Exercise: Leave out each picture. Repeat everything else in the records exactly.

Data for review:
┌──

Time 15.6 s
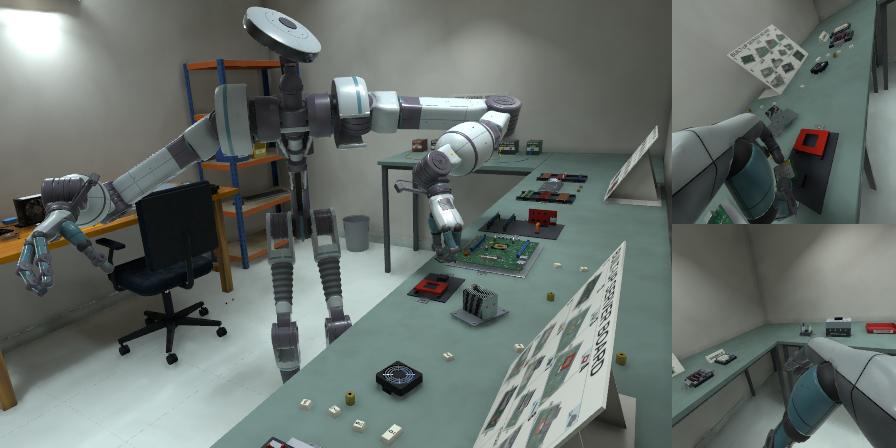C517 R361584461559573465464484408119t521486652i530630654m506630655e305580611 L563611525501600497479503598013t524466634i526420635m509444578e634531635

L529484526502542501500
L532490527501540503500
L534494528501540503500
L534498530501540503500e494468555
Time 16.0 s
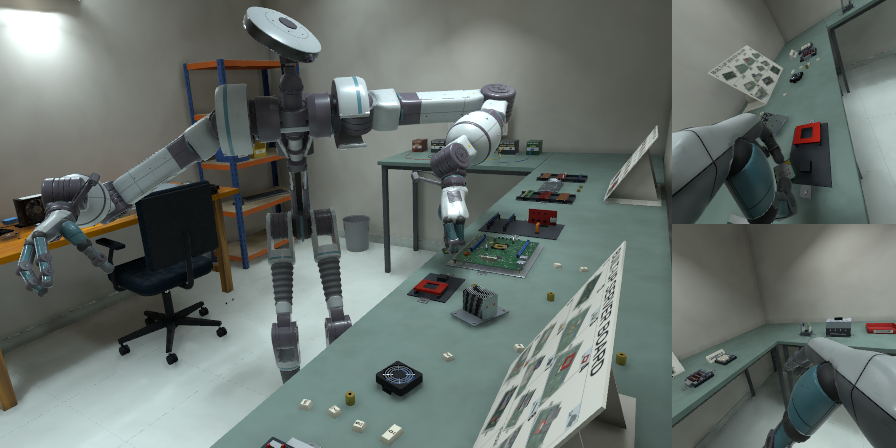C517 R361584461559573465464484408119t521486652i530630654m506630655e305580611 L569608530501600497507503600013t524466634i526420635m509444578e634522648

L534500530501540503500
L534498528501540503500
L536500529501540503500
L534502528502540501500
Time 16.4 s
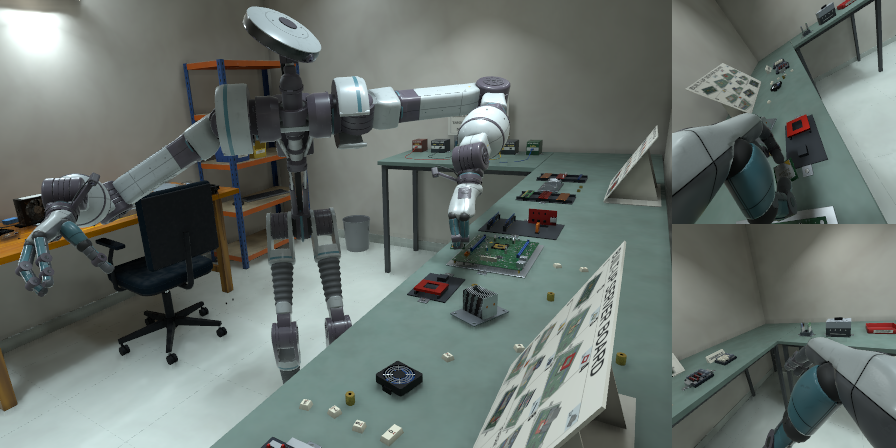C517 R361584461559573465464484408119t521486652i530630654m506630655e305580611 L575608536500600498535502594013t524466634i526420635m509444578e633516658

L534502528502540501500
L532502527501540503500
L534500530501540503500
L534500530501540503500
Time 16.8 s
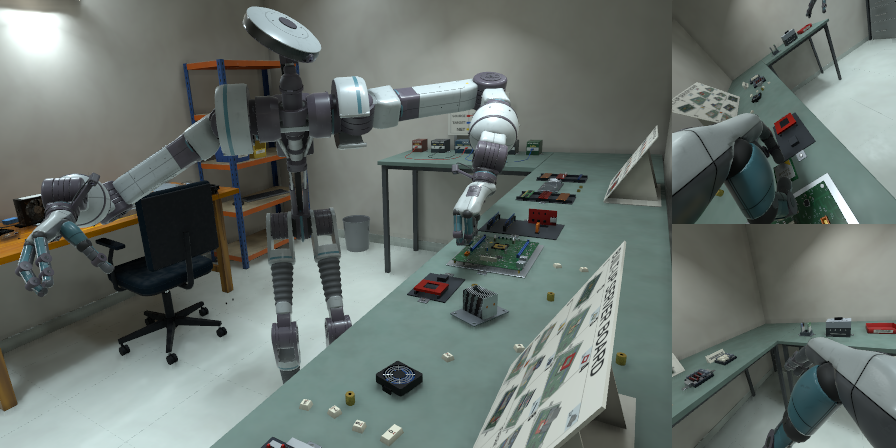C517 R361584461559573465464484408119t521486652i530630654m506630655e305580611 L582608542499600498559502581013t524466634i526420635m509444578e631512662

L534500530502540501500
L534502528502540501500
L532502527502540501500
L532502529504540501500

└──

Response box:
Time 15.6 s
C517 R361584461559573465464484408119t521486652i530630654m506630655e305580611 L563611525501600497479503598013t524466634i526420635m509444578e634531635

L529484526502542501500
L532490527501540503500
L534494528501540503500
L534498530501540503500e494468555
Time 16.0 s
C517 R361584461559573465464484408119t521486652i530630654m506630655e305580611 L569608530501600497507503600013t524466634i526420635m509444578e634522648

L534500530501540503500
L534498528501540503500
L536500529501540503500
L534502528502540501500
Time 16.4 s
C517 R361584461559573465464484408119t521486652i530630654m506630655e305580611 L575608536500600498535502594013t524466634i526420635m509444578e633516658

L534502528502540501500
L532502527501540503500
L534500530501540503500
L534500530501540503500
Time 16.8 s
C517 R361584461559573465464484408119t521486652i530630654m506630655e305580611 L582608542499600498559502581013t524466634i526420635m509444578e631512662

L534500530502540501500
L534502528502540501500
L532502527502540501500
L532502529504540501500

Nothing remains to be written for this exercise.